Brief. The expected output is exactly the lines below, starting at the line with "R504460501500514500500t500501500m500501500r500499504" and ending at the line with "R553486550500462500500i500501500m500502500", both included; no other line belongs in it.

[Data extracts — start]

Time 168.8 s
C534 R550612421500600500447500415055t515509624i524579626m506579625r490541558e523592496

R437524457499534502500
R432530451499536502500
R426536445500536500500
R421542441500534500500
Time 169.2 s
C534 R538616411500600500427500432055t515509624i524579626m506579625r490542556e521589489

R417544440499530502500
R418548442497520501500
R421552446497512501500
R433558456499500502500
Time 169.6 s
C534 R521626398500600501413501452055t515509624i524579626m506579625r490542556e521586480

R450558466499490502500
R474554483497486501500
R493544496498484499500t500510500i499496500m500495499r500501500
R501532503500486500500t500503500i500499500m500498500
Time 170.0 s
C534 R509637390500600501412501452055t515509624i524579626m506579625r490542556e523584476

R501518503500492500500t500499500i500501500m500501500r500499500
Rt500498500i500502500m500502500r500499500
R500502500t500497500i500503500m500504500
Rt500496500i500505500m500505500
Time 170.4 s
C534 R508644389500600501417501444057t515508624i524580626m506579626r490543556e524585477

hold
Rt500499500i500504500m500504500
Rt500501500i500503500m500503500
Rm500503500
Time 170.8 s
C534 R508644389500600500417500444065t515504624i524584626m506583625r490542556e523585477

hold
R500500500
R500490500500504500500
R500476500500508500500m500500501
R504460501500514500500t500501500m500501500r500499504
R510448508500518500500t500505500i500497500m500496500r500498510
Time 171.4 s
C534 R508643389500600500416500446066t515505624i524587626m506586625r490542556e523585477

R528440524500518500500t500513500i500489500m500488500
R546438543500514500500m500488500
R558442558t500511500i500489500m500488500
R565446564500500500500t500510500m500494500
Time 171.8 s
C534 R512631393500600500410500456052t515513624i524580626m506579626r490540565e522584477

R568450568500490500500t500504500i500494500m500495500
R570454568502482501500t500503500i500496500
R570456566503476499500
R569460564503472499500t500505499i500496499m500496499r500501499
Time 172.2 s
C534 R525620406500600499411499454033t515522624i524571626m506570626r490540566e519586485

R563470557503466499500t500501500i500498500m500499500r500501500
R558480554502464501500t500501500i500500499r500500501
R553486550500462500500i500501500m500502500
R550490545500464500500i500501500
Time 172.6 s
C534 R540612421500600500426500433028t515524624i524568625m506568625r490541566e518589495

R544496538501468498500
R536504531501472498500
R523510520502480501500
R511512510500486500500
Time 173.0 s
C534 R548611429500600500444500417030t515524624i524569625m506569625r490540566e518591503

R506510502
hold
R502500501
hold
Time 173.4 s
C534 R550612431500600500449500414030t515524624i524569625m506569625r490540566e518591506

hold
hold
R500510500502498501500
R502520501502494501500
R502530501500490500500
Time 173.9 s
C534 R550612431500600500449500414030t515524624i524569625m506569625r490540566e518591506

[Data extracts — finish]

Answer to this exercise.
R504460501500514500500t500501500m500501500r500499504
R510448508500518500500t500505500i500497500m500496500r500498510
Time 171.4 s
C534 R508643389500600500416500446066t515505624i524587626m506586625r490542556e523585477

R528440524500518500500t500513500i500489500m500488500
R546438543500514500500m500488500
R558442558t500511500i500489500m500488500
R565446564500500500500t500510500m500494500
Time 171.8 s
C534 R512631393500600500410500456052t515513624i524580626m506579626r490540565e522584477

R568450568500490500500t500504500i500494500m500495500
R570454568502482501500t500503500i500496500
R570456566503476499500
R569460564503472499500t500505499i500496499m500496499r500501499
Time 172.2 s
C534 R525620406500600499411499454033t515522624i524571626m506570626r490540566e519586485

R563470557503466499500t500501500i500498500m500499500r500501500
R558480554502464501500t500501500i500500499r500500501
R553486550500462500500i500501500m500502500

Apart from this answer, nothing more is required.